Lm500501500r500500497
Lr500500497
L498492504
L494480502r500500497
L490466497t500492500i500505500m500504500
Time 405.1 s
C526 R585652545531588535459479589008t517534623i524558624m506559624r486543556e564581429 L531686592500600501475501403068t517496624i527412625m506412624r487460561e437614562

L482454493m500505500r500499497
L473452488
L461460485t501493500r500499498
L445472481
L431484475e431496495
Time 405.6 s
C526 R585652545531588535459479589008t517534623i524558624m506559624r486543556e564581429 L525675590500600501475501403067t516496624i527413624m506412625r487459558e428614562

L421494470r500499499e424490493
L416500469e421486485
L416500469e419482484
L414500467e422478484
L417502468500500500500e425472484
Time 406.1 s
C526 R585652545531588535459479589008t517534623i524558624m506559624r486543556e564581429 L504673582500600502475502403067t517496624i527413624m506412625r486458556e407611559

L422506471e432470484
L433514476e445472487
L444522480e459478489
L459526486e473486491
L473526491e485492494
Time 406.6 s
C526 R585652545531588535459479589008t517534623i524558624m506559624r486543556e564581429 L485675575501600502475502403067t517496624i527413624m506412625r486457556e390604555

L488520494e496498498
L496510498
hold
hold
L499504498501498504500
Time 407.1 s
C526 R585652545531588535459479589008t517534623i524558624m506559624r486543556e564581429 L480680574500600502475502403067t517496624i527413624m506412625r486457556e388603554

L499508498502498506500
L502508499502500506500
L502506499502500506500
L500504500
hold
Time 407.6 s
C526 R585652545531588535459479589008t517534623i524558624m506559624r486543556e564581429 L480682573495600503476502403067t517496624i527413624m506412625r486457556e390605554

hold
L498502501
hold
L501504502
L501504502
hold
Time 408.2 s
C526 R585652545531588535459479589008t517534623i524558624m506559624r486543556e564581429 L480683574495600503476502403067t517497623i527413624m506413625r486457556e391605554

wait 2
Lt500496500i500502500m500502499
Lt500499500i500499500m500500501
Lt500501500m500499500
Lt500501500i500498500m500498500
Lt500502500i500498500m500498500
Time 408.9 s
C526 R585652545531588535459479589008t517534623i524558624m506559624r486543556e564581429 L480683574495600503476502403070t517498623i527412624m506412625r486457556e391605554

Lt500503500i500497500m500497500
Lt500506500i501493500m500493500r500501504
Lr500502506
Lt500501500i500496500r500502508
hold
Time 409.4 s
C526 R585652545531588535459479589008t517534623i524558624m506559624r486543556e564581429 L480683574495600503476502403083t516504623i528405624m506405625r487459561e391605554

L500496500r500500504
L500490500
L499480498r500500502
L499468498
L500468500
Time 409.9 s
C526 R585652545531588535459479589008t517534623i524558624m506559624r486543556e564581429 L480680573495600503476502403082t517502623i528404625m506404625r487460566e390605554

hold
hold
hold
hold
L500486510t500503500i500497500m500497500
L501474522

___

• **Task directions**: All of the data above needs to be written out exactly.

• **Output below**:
Lm500501500r500500497
Lr500500497
L498492504
L494480502r500500497
L490466497t500492500i500505500m500504500
Time 405.1 s
C526 R585652545531588535459479589008t517534623i524558624m506559624r486543556e564581429 L531686592500600501475501403068t517496624i527412625m506412624r487460561e437614562

L482454493m500505500r500499497
L473452488
L461460485t501493500r500499498
L445472481
L431484475e431496495
Time 405.6 s
C526 R585652545531588535459479589008t517534623i524558624m506559624r486543556e564581429 L525675590500600501475501403067t516496624i527413624m506412625r487459558e428614562

L421494470r500499499e424490493
L416500469e421486485
L416500469e419482484
L414500467e422478484
L417502468500500500500e425472484
Time 406.1 s
C526 R585652545531588535459479589008t517534623i524558624m506559624r486543556e564581429 L504673582500600502475502403067t517496624i527413624m506412625r486458556e407611559

L422506471e432470484
L433514476e445472487
L444522480e459478489
L459526486e473486491
L473526491e485492494
Time 406.6 s
C526 R585652545531588535459479589008t517534623i524558624m506559624r486543556e564581429 L485675575501600502475502403067t517496624i527413624m506412625r486457556e390604555

L488520494e496498498
L496510498
hold
hold
L499504498501498504500
Time 407.1 s
C526 R585652545531588535459479589008t517534623i524558624m506559624r486543556e564581429 L480680574500600502475502403067t517496624i527413624m506412625r486457556e388603554

L499508498502498506500
L502508499502500506500
L502506499502500506500
L500504500
hold
Time 407.6 s
C526 R585652545531588535459479589008t517534623i524558624m506559624r486543556e564581429 L480682573495600503476502403067t517496624i527413624m506412625r486457556e390605554

hold
L498502501
hold
L501504502
L501504502
hold
Time 408.2 s
C526 R585652545531588535459479589008t517534623i524558624m506559624r486543556e564581429 L480683574495600503476502403067t517497623i527413624m506413625r486457556e391605554

wait 2
Lt500496500i500502500m500502499
Lt500499500i500499500m500500501
Lt500501500m500499500
Lt500501500i500498500m500498500
Lt500502500i500498500m500498500
Time 408.9 s
C526 R585652545531588535459479589008t517534623i524558624m506559624r486543556e564581429 L480683574495600503476502403070t517498623i527412624m506412625r486457556e391605554

Lt500503500i500497500m500497500
Lt500506500i501493500m500493500r500501504
Lr500502506
Lt500501500i500496500r500502508
hold
Time 409.4 s
C526 R585652545531588535459479589008t517534623i524558624m506559624r486543556e564581429 L480683574495600503476502403083t516504623i528405624m506405625r487459561e391605554

L500496500r500500504
L500490500
L499480498r500500502
L499468498
L500468500
Time 409.9 s
C526 R585652545531588535459479589008t517534623i524558624m506559624r486543556e564581429 L480680573495600503476502403082t517502623i528404625m506404625r487460566e390605554

hold
hold
hold
hold
L500486510t500503500i500497500m500497500
L501474522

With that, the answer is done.